Al fin y al cabo entraba en esa cafetería apadrinado por el dueño.
Llegamos al fondo del bar donde había un conjunto de mesas con el
cartelito de “Reservado” encima de ellas y con mucho desparpajo
Fabrizzio tomo asiento en la que más esquinada estaba. No me pasó
por alto que se sentó con la espalda pegada a la pared y la puerta
de entrada del bar enfrente suyo. Quizá fue casualidad pero algo en
mi interior me hacía dudar de ese pintor con aires de “a mi nadie
me tose”, pero bien podía ser que fuera uno de esos artistas
excéntricos bohemios. Me senté enfrente suyo mientras él llamaba
con un chasquido de dedos a uno de los camareros. Torcí los labios,
yo había trabajado toda mi vida en la hostelería y esa manera de
llamar la atención me parecía irrespetuosa a más no poder, opinión
que me guardé para mis adentros, obviamente.
-
¿Te gusta el Moet-Chandom, Torinese? –me preguntó el napolitano.
-
Esto… No sé –dije encogiéndome de hombros ante semejante
ofrecimiento-. Nunca he bebido Moet.
Ni
nunca pensé que lo haría, pensé sin llegar a decir, que ya debía
de estar quedando como un garrulo en semejante garito de lujo y
ostentación como para quedar encima de pobre. No obstante mi
comentario hizo sonreír a Fabrizzio que pidió una botella de ese
champán francés y tres copas. Me quedé un poco pillado ya que
nosotros sólo éramos dos, pero pronto caí en la cuenta de que
faltaba el chófer y suspiré con resignación. Al final el
cavernícola ese nos iba a hacer compañía, yo que esperaba que
hubiera desaparecido para siempre, o al menos hasta que nos
volviéramos a meter en el coche y me llevara a casa. El camarero nos
sirvió el champán muy diligentemente, pero la tercera copa tuvo que
dejarla vacía ya que con un gesto de la mano Fabrizzio así se lo
indicó. Justo en esos momentos mi móvil sonó avisando de que había
recibido un mensaje y yo, como un resorte, lancé mi mano al
bolsillo. Estaba tan pendiente de que Fede me dijera algo que ni
siquiera percibí lo extraño que era el que me enviara un mensaje.

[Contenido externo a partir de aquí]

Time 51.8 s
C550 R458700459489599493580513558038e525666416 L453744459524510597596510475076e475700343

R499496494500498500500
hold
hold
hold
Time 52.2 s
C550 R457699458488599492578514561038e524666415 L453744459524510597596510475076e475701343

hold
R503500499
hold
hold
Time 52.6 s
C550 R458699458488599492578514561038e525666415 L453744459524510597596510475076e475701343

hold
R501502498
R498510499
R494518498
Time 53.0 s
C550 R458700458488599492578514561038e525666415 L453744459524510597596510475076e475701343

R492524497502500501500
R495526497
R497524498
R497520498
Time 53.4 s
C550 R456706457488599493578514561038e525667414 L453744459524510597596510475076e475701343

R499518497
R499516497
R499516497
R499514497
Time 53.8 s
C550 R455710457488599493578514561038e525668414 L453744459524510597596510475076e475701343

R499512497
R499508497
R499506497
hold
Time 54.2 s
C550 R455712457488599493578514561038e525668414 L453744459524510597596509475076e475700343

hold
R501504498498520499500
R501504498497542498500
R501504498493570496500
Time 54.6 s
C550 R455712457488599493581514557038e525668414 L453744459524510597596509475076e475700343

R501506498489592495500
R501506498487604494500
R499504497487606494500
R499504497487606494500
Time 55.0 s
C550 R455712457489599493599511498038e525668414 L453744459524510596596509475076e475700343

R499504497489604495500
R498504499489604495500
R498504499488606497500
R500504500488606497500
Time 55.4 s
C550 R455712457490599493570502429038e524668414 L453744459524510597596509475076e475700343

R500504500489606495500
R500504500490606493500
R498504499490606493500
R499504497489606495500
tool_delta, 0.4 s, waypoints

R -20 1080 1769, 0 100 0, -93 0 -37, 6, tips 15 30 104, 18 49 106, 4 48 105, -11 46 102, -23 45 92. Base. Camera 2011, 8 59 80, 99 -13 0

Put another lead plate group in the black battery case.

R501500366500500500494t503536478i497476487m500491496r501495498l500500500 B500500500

Sólo tenía anhelo de sus palabras, de poder arreglar lo nuestro
antes de que se fuera a la mierda gracias al napolitano que, muy
amablemente, me había invitado a beber un champán francés de cojón
y medio el litro. Que yo le agradecía al Señor Aragonese toda la
buena voluntad que había compartido conmigo, pero mis únicos deseos
en esos momentos era hacer las paces con mi chica. Debido a eso mi
gozo quedó en un pozo cuando vi que el mensaje era de mis colegas de
fútbol cagándose en mi estampa por no haber ido al partido. Suspiré
dejando que el alma se me saliera por la boca. Fede seguía sin dar
noticias y, sabiendo lo opresiva que era incluso en la distancia, eso
no auguraba nada bueno.
-
Agnese -dijo de repente el Señor Aragonese.
Levanté
la vista del móvil y reparé en que Fabrizzio miraba por encima de
mi hombro con esa sonrisa lobuna suya bastante suavizada. Fui a
volverme para ver a quién llamaba, pero no hizo falta ya que un
monumento de mujer, precedida de un orondo chófer, llegó hasta
nosotros y saludó con sendos besos al pintor.